Although women in the first decade of the 1900s were not yet entitled to vote, they cared deeply about the quality of food available to feed their families, and were strong supporters of the federal Pure Food and Drug Act. More and more people were living in cities and were no longer growing and preparing their own food. Whereas their mothers had probably harvested eggs from their own chickens, churned their own butter, and made their own jam many women in the early 1900s were buying these products already made, and had no idea if the eggs were fresh or had been sitting in storage for weeks, if the butter was fresh or if rancid butter had been mixed with new, and what was in the jam. Upton Sinclair's The Jungle, combined with the work of journalists to expose abuses, and advocacy by women's groups made advocating for pure food laws a priority for many women. When the federal Pure Food and Drug Act was passed in 1906 there was a need for states to take reciprocal action. Texas had a law forbidding adulterated animal feed, but no such law for humans.

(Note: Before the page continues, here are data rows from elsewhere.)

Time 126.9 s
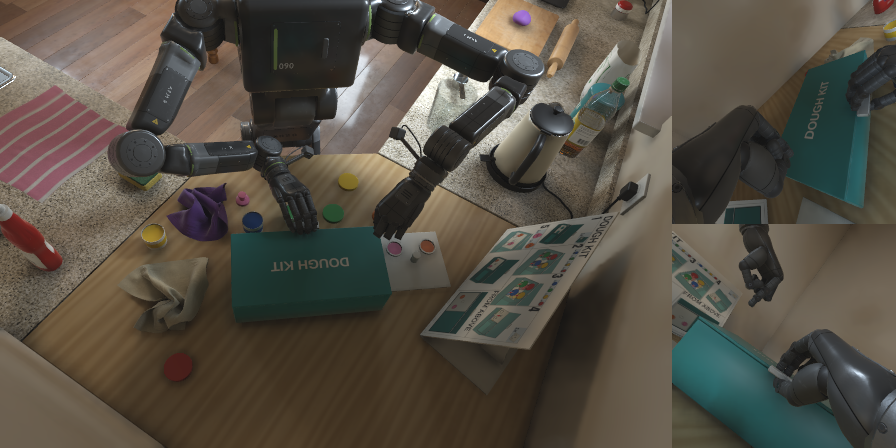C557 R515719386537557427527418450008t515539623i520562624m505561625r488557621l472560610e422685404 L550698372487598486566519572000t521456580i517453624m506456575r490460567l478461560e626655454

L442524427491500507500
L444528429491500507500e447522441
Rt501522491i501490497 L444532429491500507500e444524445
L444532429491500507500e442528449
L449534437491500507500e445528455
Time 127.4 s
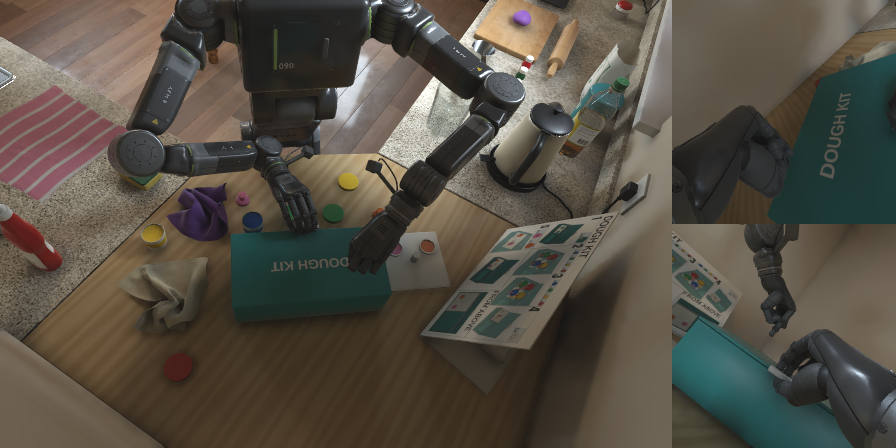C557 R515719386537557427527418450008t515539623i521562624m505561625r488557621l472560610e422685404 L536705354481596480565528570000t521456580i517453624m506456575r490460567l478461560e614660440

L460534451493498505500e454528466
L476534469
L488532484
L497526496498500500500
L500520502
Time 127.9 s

Women's groups in Texas began pushing for a state pure food law. As a publication geared towards women with a sister publication geared towards agriculture, Holland's was well-positioned to aid in this endeavor. Beginning in August and September 1906 Holland's ran a series of muckraking articles documenting formaldehyde in milk, poisoned meat, and the like, which laid the groundwork for a 1907 bill. The bill also had the support of the medical community, which praised Holland's work highly. The Texas Medical Journal said,

In September Holland's will take up the subject of milk. The people of Texas, or at least those in the larger cities and towns, are being forced to buy a very large amount of milk which is treated with formaldehyde and other preservatives. Milk adulteration is one of the greatest crimes which can be committed against the public since the life and health of thousands of helpless children in the larger cities and towns are absolutely dependent upon the milk supply.

During this time Holland's in conjunction with their sister publication Farm and Ranch conducted a study where they purchased food items at various markets throughout the south and southwest and hired a chemist to test them. The results they gathered were described as "alarming" and prompted the North Texas Medical Association to adopt a resolution endorsing the work of the magazines and campaign for pure food and drug laws at the state level.

Holland's regularly published work by female authors like Mary Work and Helen Stoddard, who were active in designing the bill and getting it passed. It published legislative petitions for readers to circulate and send to their representatives.